Installing requires the computer to allocate (i.e. “reserve”) enough space for the program being installed. After said allocation, it then needs to write the information to the drive. If you’re installing a game by downloading, this also means you’re throttled by the speed of your personal internet bandwidth.
Uninstalling is basically the computer marking that allocated space as “for sale”. To you, it looks deleted. To the computer, nothing is ever deleted. “Deleted” info is just info that’s been marked as available to be overwritten. That information only disappears when it’s been overwritten, which is also why data recovery can recover anything you recently deleted
When u delete on modern operating system it basically just make not visible to the user, until the space gets allocated for a new file randomly.

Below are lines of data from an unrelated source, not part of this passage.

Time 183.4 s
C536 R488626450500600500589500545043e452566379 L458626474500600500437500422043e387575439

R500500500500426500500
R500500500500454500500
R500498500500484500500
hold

Scary part delete files sell your laptop. Someone can use software to just find anything still marked as deleted, but wasn’t overwritten.

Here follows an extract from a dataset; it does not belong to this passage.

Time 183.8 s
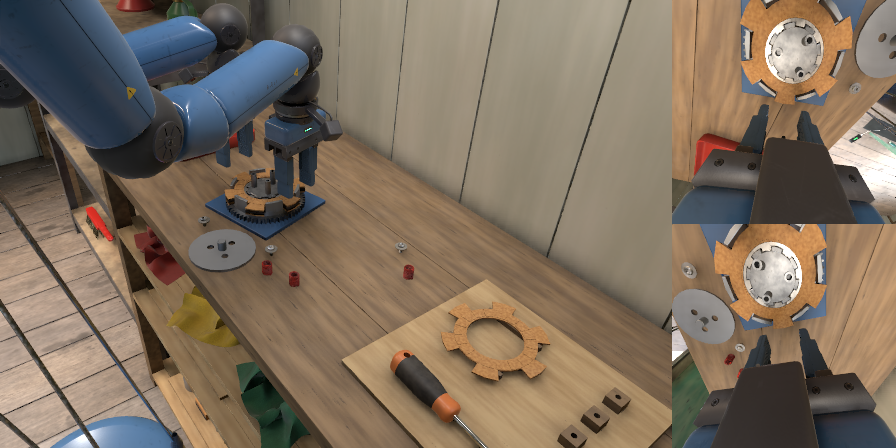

If you do a true delete, it will take much longer time, and put more wear on the storage device.
inside the disk the computer knows a program/game is stored from “this point to that point”, everything that needs to happens (the code) is figured out in between. So when installing it it copies one piece, then the next, then the next…etc…. all in sequence until the end. You play the game and everything is figured out in between the “bookends”, where the code starts and ends.
When you tell it to uninstall it tells the computer this space is now available, not reserved any more, it’s no longer off limits, this space is available to store new stuff…. but it’s not actually over written until the disk needs the space… so basically it says this space is available to store stuff but may not use it until it needs it.
Writing a book takes a long time, deleting a book doesn’t. When writing something, what comes next is very important. When deleting, it doesnt matter what comes next as much as knowing when to stop. Keeping track of what already has been done, what is yet to be done, and what is next takes a lot of storage and processing for people and computers alike.
You take a blank canvas and make a painting. You name it “Program” and it takes you many hours.
Eventually, you decide you don’t like Program anymore, but you don’t want to waste canvas so you just get rid of the name tag.
When you go to make a new painting, you take the canvas that uses to be Program and paint right over it. It doesn’t matter that it was once Program, cause the new paint covers it up.
That’s what your computer does. It doesn’t need to delete anything when it uninstalls because, when it goes to use that memory, it will have to set every bit regardless of what it already is. This is also why people can recover data, they just go through your blank canvases and rename the ones that already have paint.